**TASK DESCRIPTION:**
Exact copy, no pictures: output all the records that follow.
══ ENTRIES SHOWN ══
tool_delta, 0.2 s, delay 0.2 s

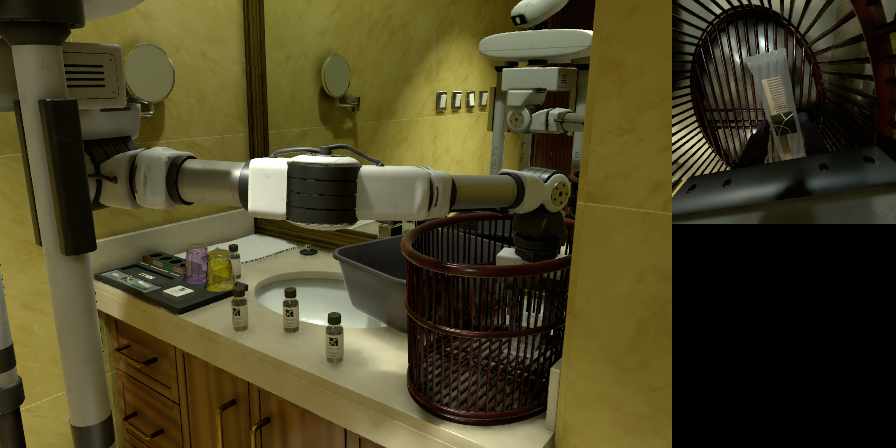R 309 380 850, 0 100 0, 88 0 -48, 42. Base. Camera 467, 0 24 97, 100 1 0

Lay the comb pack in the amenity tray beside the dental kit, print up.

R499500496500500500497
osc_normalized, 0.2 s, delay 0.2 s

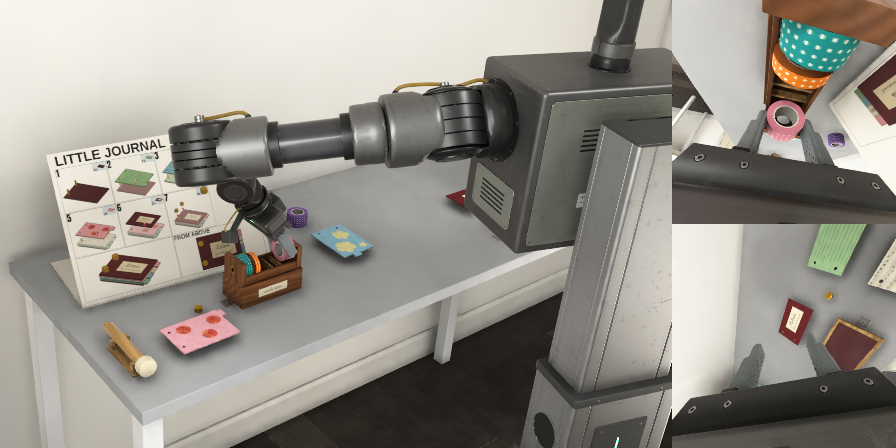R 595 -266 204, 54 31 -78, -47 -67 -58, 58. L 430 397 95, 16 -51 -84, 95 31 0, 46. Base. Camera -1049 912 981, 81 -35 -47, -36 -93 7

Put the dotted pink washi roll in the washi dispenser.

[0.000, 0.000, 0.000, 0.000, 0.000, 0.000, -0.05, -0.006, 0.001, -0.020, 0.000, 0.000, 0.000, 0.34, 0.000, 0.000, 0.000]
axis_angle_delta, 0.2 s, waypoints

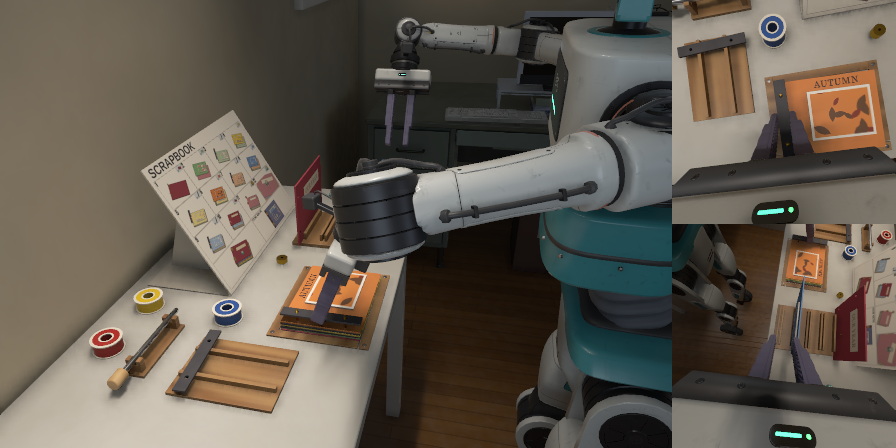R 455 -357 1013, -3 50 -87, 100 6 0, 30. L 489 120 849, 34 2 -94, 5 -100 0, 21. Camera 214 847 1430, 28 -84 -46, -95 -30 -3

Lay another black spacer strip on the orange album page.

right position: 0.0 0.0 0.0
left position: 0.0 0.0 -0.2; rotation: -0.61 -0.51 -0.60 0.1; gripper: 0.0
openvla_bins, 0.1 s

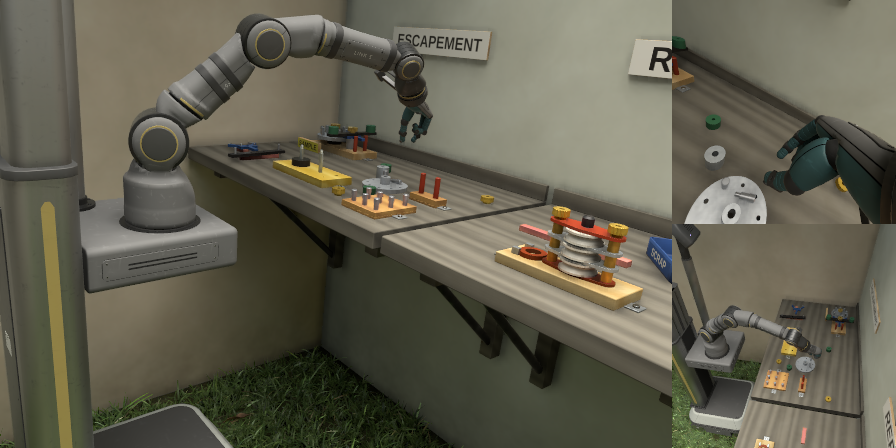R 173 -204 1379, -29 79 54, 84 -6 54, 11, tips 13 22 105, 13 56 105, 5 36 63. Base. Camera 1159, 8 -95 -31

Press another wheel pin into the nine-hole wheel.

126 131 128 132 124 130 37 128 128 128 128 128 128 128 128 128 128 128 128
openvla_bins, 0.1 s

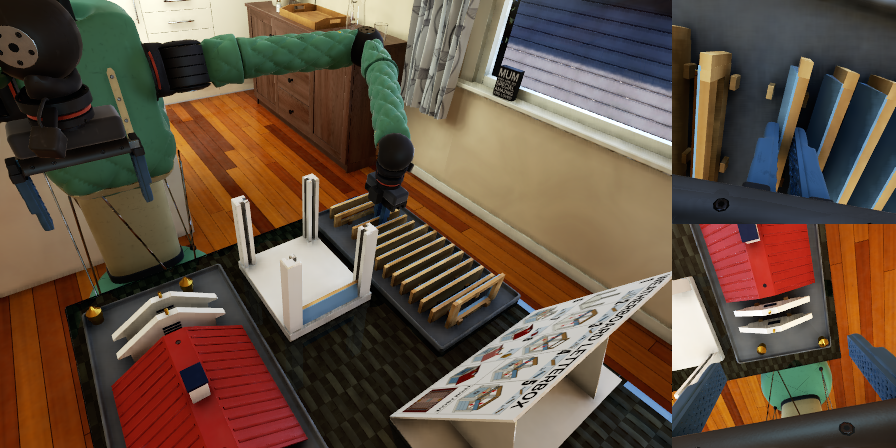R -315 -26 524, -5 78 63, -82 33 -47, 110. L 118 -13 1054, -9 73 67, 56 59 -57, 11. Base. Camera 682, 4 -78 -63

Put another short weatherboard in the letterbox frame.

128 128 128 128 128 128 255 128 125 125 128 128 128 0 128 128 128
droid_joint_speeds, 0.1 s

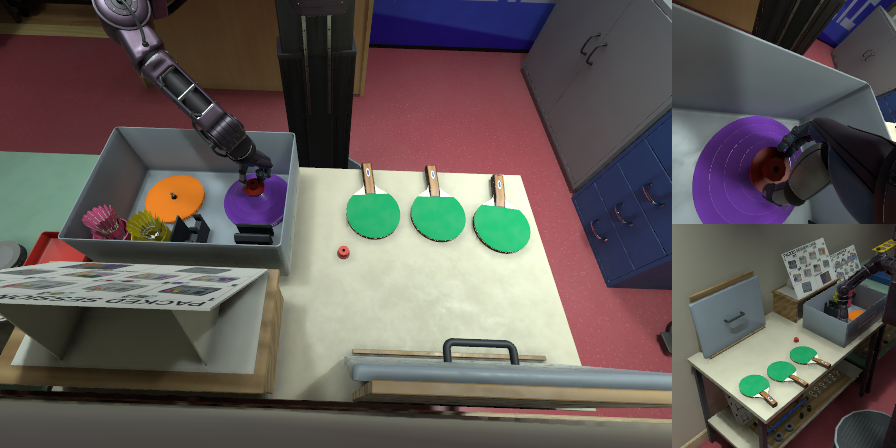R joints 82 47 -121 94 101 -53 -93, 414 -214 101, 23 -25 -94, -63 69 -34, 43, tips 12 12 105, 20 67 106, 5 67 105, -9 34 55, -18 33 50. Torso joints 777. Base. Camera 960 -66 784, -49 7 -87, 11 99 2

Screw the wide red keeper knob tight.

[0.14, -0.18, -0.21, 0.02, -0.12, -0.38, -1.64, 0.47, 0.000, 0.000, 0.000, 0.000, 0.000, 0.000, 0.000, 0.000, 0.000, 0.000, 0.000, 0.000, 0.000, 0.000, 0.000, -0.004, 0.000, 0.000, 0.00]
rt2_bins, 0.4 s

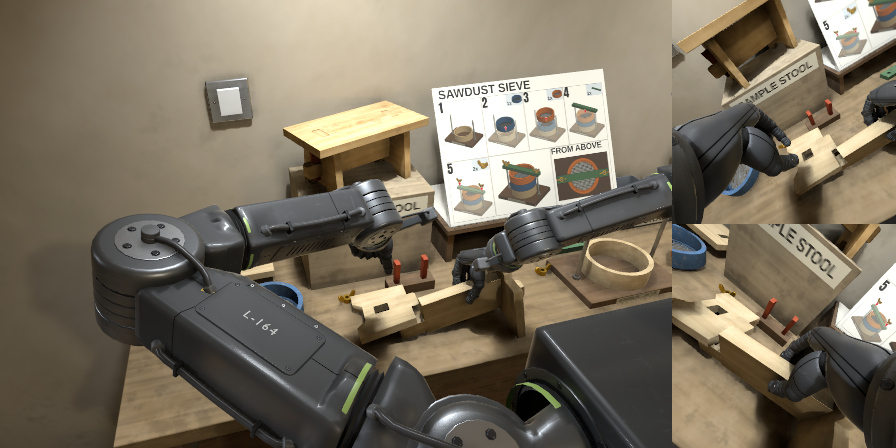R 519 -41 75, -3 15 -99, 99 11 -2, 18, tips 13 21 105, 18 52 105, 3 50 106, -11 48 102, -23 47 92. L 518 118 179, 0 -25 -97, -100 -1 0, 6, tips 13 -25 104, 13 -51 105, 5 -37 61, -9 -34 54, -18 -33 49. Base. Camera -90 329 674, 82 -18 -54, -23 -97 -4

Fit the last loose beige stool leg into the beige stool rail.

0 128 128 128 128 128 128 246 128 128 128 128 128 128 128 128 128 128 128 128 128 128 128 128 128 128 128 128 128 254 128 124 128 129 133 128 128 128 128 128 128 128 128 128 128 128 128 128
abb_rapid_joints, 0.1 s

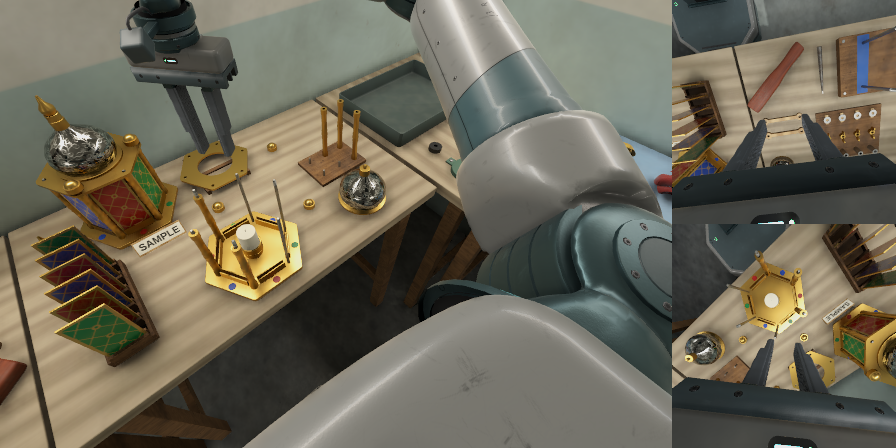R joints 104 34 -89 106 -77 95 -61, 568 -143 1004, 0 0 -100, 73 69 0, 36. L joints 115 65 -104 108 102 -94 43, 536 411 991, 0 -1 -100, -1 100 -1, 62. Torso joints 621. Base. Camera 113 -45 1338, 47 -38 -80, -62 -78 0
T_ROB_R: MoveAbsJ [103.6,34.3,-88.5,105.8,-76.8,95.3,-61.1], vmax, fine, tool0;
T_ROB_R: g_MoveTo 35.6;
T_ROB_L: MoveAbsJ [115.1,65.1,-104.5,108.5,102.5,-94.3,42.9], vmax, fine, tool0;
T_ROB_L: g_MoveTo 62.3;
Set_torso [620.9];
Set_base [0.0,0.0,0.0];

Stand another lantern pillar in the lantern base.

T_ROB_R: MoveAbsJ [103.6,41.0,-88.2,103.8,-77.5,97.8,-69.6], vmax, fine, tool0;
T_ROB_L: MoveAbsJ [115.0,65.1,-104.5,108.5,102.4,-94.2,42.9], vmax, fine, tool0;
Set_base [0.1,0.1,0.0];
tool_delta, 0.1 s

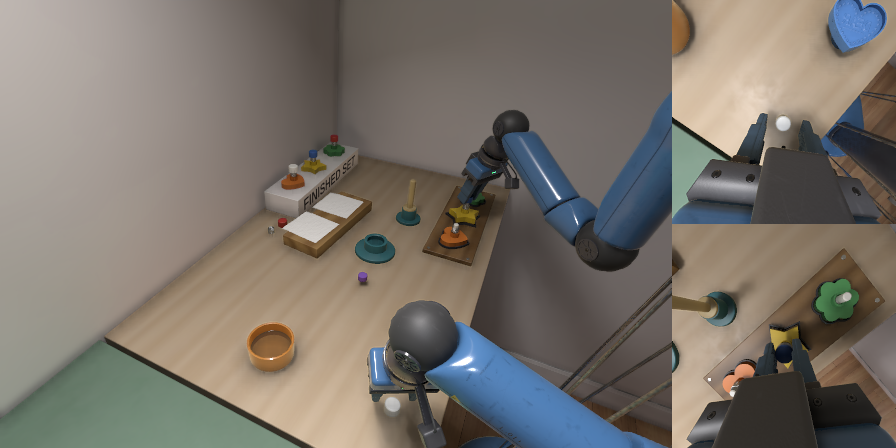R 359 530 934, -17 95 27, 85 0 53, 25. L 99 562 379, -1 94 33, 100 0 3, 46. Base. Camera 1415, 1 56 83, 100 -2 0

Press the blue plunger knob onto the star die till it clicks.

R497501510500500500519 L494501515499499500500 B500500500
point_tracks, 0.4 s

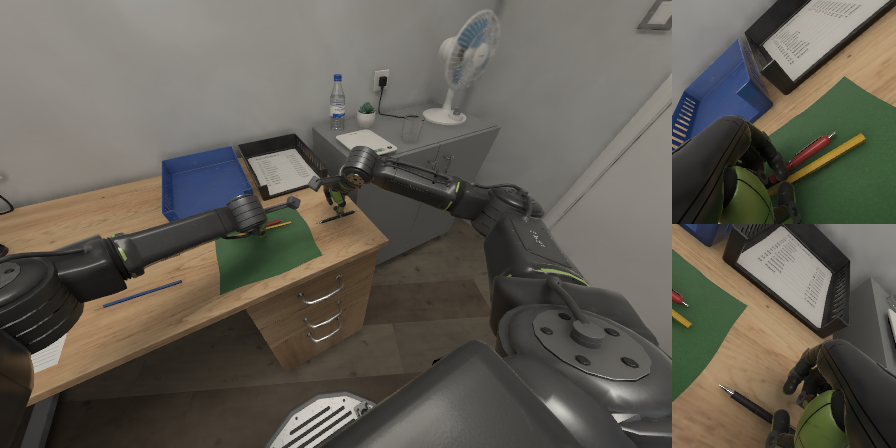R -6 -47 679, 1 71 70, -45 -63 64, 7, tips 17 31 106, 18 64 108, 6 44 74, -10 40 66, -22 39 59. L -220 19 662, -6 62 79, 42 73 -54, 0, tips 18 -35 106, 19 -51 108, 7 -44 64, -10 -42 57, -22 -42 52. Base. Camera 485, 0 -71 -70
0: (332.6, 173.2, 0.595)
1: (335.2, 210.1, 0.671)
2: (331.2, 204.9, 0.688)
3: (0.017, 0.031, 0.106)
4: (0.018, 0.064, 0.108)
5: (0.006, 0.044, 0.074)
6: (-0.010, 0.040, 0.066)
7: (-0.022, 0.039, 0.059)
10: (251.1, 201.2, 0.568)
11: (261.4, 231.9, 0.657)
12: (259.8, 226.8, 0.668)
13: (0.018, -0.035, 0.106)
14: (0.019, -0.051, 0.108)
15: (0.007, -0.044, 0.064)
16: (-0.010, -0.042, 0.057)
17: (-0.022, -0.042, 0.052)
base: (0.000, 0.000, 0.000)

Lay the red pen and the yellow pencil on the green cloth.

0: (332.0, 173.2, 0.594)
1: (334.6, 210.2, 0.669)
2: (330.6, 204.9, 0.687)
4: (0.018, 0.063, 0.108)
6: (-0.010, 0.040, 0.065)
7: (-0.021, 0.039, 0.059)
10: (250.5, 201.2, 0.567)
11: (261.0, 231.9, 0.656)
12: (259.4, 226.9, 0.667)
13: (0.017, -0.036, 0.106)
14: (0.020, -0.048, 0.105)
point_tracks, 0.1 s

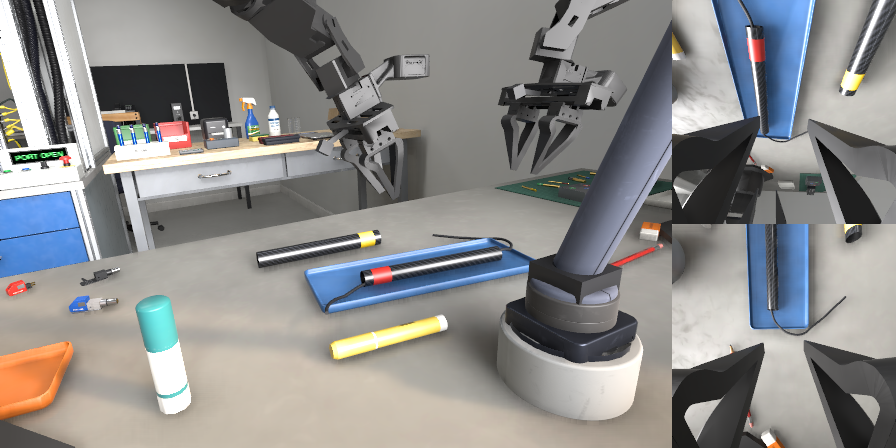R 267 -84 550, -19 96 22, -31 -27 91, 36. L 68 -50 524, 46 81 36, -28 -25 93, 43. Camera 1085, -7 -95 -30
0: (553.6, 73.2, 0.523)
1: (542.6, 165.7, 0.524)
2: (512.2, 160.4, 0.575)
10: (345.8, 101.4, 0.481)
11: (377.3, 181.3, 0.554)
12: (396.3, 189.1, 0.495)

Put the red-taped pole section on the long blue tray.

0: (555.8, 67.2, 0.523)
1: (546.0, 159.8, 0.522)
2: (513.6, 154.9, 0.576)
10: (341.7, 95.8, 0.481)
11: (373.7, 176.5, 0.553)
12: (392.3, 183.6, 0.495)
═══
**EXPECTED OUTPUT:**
tool_delta, 0.2 s, delay 0.2 s

R 309 380 850, 0 100 0, 88 0 -48, 42. Base. Camera 467, 0 24 97, 100 1 0

Lay the comb pack in the amenity tray beside the dental kit, print up.

R499500496500500500497
osc_normalized, 0.2 s, delay 0.2 s

R 595 -266 204, 54 31 -78, -47 -67 -58, 58. L 430 397 95, 16 -51 -84, 95 31 0, 46. Base. Camera -1049 912 981, 81 -35 -47, -36 -93 7

Put the dotted pink washi roll in the washi dispenser.

[0.000, 0.000, 0.000, 0.000, 0.000, 0.000, -0.05, -0.006, 0.001, -0.020, 0.000, 0.000, 0.000, 0.34, 0.000, 0.000, 0.000]
axis_angle_delta, 0.2 s, waypoints

R 455 -357 1013, -3 50 -87, 100 6 0, 30. L 489 120 849, 34 2 -94, 5 -100 0, 21. Camera 214 847 1430, 28 -84 -46, -95 -30 -3

Lay another black spacer strip on the orange album page.

right position: 0.0 0.0 0.0
left position: 0.0 0.0 -0.2; rotation: -0.61 -0.51 -0.60 0.1; gripper: 0.0
openvla_bins, 0.1 s

R 173 -204 1379, -29 79 54, 84 -6 54, 11, tips 13 22 105, 13 56 105, 5 36 63. Base. Camera 1159, 8 -95 -31

Press another wheel pin into the nine-hole wheel.

126 131 128 132 124 130 37 128 128 128 128 128 128 128 128 128 128 128 128
openvla_bins, 0.1 s

R -315 -26 524, -5 78 63, -82 33 -47, 110. L 118 -13 1054, -9 73 67, 56 59 -57, 11. Base. Camera 682, 4 -78 -63

Put another short weatherboard in the letterbox frame.

128 128 128 128 128 128 255 128 125 125 128 128 128 0 128 128 128
droid_joint_speeds, 0.1 s

R joints 82 47 -121 94 101 -53 -93, 414 -214 101, 23 -25 -94, -63 69 -34, 43, tips 12 12 105, 20 67 106, 5 67 105, -9 34 55, -18 33 50. Torso joints 777. Base. Camera 960 -66 784, -49 7 -87, 11 99 2

Screw the wide red keeper knob tight.

[0.14, -0.18, -0.21, 0.02, -0.12, -0.38, -1.64, 0.47, 0.000, 0.000, 0.000, 0.000, 0.000, 0.000, 0.000, 0.000, 0.000, 0.000, 0.000, 0.000, 0.000, 0.000, 0.000, -0.004, 0.000, 0.000, 0.00]
rt2_bins, 0.4 s

R 519 -41 75, -3 15 -99, 99 11 -2, 18, tips 13 21 105, 18 52 105, 3 50 106, -11 48 102, -23 47 92. L 518 118 179, 0 -25 -97, -100 -1 0, 6, tips 13 -25 104, 13 -51 105, 5 -37 61, -9 -34 54, -18 -33 49. Base. Camera -90 329 674, 82 -18 -54, -23 -97 -4

Fit the last loose beige stool leg into the beige stool rail.

0 128 128 128 128 128 128 246 128 128 128 128 128 128 128 128 128 128 128 128 128 128 128 128 128 128 128 128 128 254 128 124 128 129 133 128 128 128 128 128 128 128 128 128 128 128 128 128
abb_rapid_joints, 0.1 s

R joints 104 34 -89 106 -77 95 -61, 568 -143 1004, 0 0 -100, 73 69 0, 36. L joints 115 65 -104 108 102 -94 43, 536 411 991, 0 -1 -100, -1 100 -1, 62. Torso joints 621. Base. Camera 113 -45 1338, 47 -38 -80, -62 -78 0
T_ROB_R: MoveAbsJ [103.6,34.3,-88.5,105.8,-76.8,95.3,-61.1], vmax, fine, tool0;
T_ROB_R: g_MoveTo 35.6;
T_ROB_L: MoveAbsJ [115.1,65.1,-104.5,108.5,102.5,-94.3,42.9], vmax, fine, tool0;
T_ROB_L: g_MoveTo 62.3;
Set_torso [620.9];
Set_base [0.0,0.0,0.0];

Stand another lantern pillar in the lantern base.

T_ROB_R: MoveAbsJ [103.6,41.0,-88.2,103.8,-77.5,97.8,-69.6], vmax, fine, tool0;
T_ROB_L: MoveAbsJ [115.0,65.1,-104.5,108.5,102.4,-94.2,42.9], vmax, fine, tool0;
Set_base [0.1,0.1,0.0];
tool_delta, 0.1 s

R 359 530 934, -17 95 27, 85 0 53, 25. L 99 562 379, -1 94 33, 100 0 3, 46. Base. Camera 1415, 1 56 83, 100 -2 0

Press the blue plunger knob onto the star die till it clicks.

R497501510500500500519 L494501515499499500500 B500500500
point_tracks, 0.4 s

R -6 -47 679, 1 71 70, -45 -63 64, 7, tips 17 31 106, 18 64 108, 6 44 74, -10 40 66, -22 39 59. L -220 19 662, -6 62 79, 42 73 -54, 0, tips 18 -35 106, 19 -51 108, 7 -44 64, -10 -42 57, -22 -42 52. Base. Camera 485, 0 -71 -70
0: (332.6, 173.2, 0.595)
1: (335.2, 210.1, 0.671)
2: (331.2, 204.9, 0.688)
3: (0.017, 0.031, 0.106)
4: (0.018, 0.064, 0.108)
5: (0.006, 0.044, 0.074)
6: (-0.010, 0.040, 0.066)
7: (-0.022, 0.039, 0.059)
10: (251.1, 201.2, 0.568)
11: (261.4, 231.9, 0.657)
12: (259.8, 226.8, 0.668)
13: (0.018, -0.035, 0.106)
14: (0.019, -0.051, 0.108)
15: (0.007, -0.044, 0.064)
16: (-0.010, -0.042, 0.057)
17: (-0.022, -0.042, 0.052)
base: (0.000, 0.000, 0.000)

Lay the red pen and the yellow pencil on the green cloth.

0: (332.0, 173.2, 0.594)
1: (334.6, 210.2, 0.669)
2: (330.6, 204.9, 0.687)
4: (0.018, 0.063, 0.108)
6: (-0.010, 0.040, 0.065)
7: (-0.021, 0.039, 0.059)
10: (250.5, 201.2, 0.567)
11: (261.0, 231.9, 0.656)
12: (259.4, 226.9, 0.667)
13: (0.017, -0.036, 0.106)
14: (0.020, -0.048, 0.105)
point_tracks, 0.1 s

R 267 -84 550, -19 96 22, -31 -27 91, 36. L 68 -50 524, 46 81 36, -28 -25 93, 43. Camera 1085, -7 -95 -30
0: (553.6, 73.2, 0.523)
1: (542.6, 165.7, 0.524)
2: (512.2, 160.4, 0.575)
10: (345.8, 101.4, 0.481)
11: (377.3, 181.3, 0.554)
12: (396.3, 189.1, 0.495)

Put the red-taped pole section on the long blue tray.

0: (555.8, 67.2, 0.523)
1: (546.0, 159.8, 0.522)
2: (513.6, 154.9, 0.576)
10: (341.7, 95.8, 0.481)
11: (373.7, 176.5, 0.553)
12: (392.3, 183.6, 0.495)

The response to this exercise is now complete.